Bu Rosidah lalu meminta dirinya untuk menceritakan siapa dirinya, dan pengalaman kerjanya. Ayna menceritakan perjalanan panjangnya mengadu nasib dari Jawa. Pengalamannya menjadi khadimah keluarga Pak Kyai ia ceritakan panjang lebar. Namun ia tidak menceritakan pengalamannya pernah terjebak menjadi istri seorang konglomerat hitam bernama Yoyok. Bu Rosidah mendengarkan cerita Ayna dengan penuh antusias.
"Baik. Sekarang ibu ingin dengar, prestasimu apa? Apa prestasi yang paling membanggakanmu? Apa kau punya?"
Ayna diam sesaat. Ia paling tidak suka menonjolkan kelebihan dirinya.
"Kalau tidak punya, ya tidak apa-apa. Sikapmu yang berani menangkap copet itu bagi itu sebuah prestasi luar biasa. Banyak orang lihat kejahatan itu diam saja karena takut. Apalagi perempuan. Tapi kau berani. Kalau kau ada prestasi lainnya lebih baik, jadi ibu bisa meletakkan kamu di tempat yang pas."

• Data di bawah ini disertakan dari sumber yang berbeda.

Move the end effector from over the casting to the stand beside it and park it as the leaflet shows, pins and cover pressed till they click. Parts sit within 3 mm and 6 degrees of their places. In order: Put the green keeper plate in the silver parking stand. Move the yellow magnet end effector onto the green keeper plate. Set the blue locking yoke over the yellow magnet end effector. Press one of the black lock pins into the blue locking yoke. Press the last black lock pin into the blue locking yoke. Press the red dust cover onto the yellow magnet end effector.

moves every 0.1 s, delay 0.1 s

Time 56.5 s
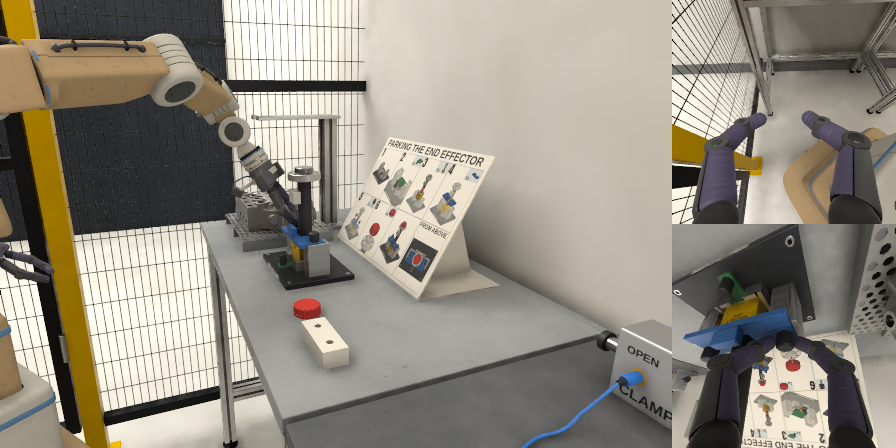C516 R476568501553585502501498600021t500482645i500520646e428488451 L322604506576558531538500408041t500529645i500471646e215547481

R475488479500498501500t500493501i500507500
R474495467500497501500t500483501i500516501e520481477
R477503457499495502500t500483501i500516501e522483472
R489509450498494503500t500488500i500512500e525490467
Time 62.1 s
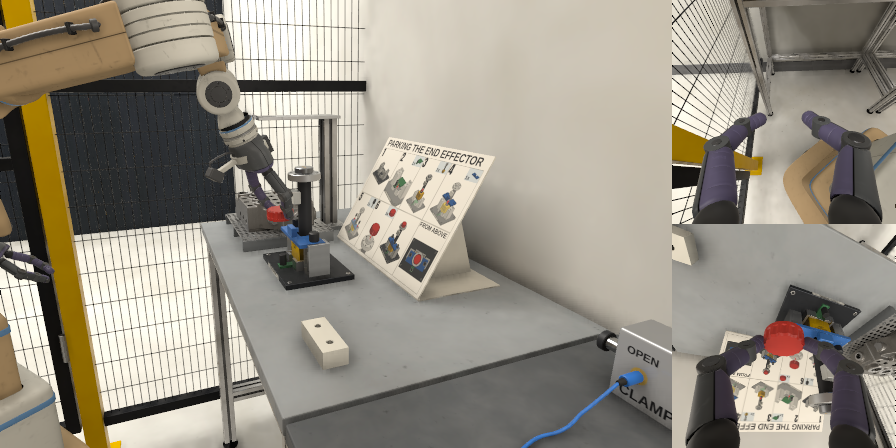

"Ada Bu. Alhamdulillah saya lulusan terbaik di sekolah saya saat SMP. Saya juga pernah juara karate se-kabupaten. Saat masih SMP. Saya pernah juara hafalan juz 'amma juga saat masih SMP. Ketika masuk pesantren dan lanjut di Madrasah Aliyah, tahun pertama saya masuk tiga besar. Setelah itu biasa saja sebab saya banyak kerja menjadi khadimah seperti sudah saya ceritakan. Alhamdulillah saat Ujian Nasional, saya diberi waktu untuk fokus belajar oleh Bu Nyai dan Pak Kyai selama dua bulan. Dan nilai UN saya terbaik se-Jawa Tengah dan nomor sepuluh se-Indonesia."
"Oh ya?" Ayna meraih tas ranselnya dan mengeluarkan ijazah-ijazahnya, piagam dan lembar nilai UN. Juga selempar kliping berita tentang dirinya di koran yang tersimpan dalam map arsipnya. Gadis itu memperlihatkannya kepada Bu Rosidah.

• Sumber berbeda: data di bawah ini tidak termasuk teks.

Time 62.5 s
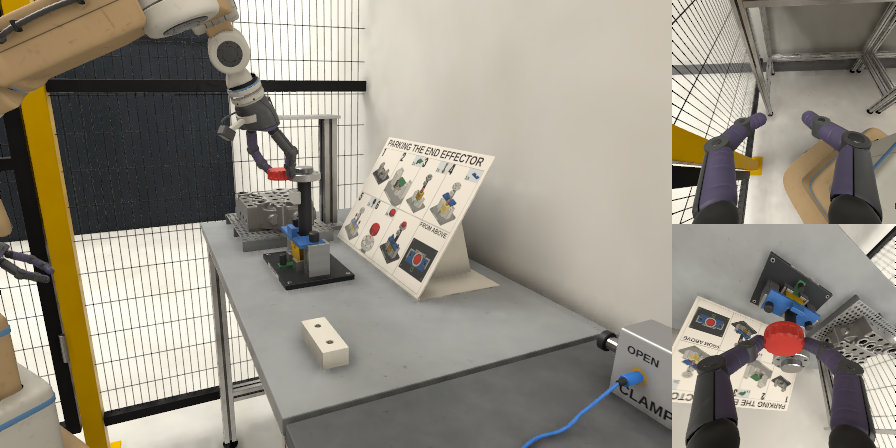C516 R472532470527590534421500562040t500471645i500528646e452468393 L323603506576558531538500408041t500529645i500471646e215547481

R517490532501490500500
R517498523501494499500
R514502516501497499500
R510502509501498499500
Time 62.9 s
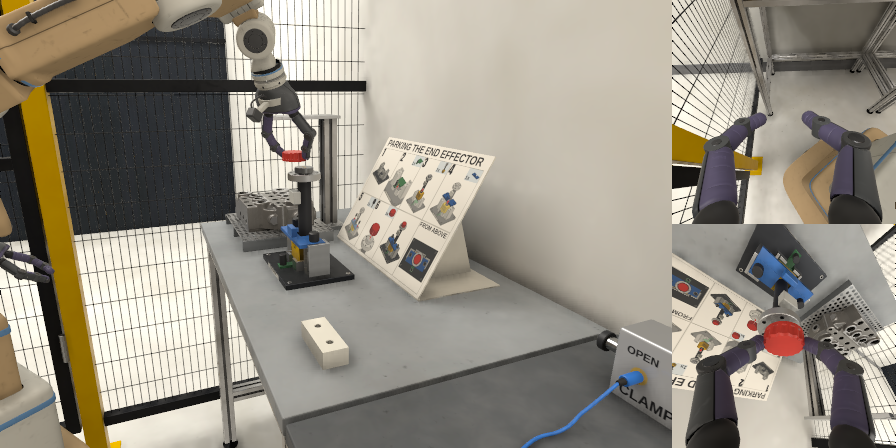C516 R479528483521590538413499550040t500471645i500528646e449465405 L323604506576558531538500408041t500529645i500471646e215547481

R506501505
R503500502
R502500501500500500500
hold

"Kalau yang bisa langsung kerja, kau bisa datang ke kantor ibu besok. Aku tunggu jam delapan pagi. Seorang office boy baru saja keluar karena diterima PNS. Kau bisa menggantikannya. Sementara itu lowongan yang ada. Nanti kalau ada formasi lain yang lebih baik, kau bisa ibu tempatkan di sana. Tapi kalau mau yang langsung lebih baik, tidak sekadar di level office boy, kau harus sabar. Ibu akan coba bantu mencarikan lowongan di tempat lain, di kolega-kolega ibu."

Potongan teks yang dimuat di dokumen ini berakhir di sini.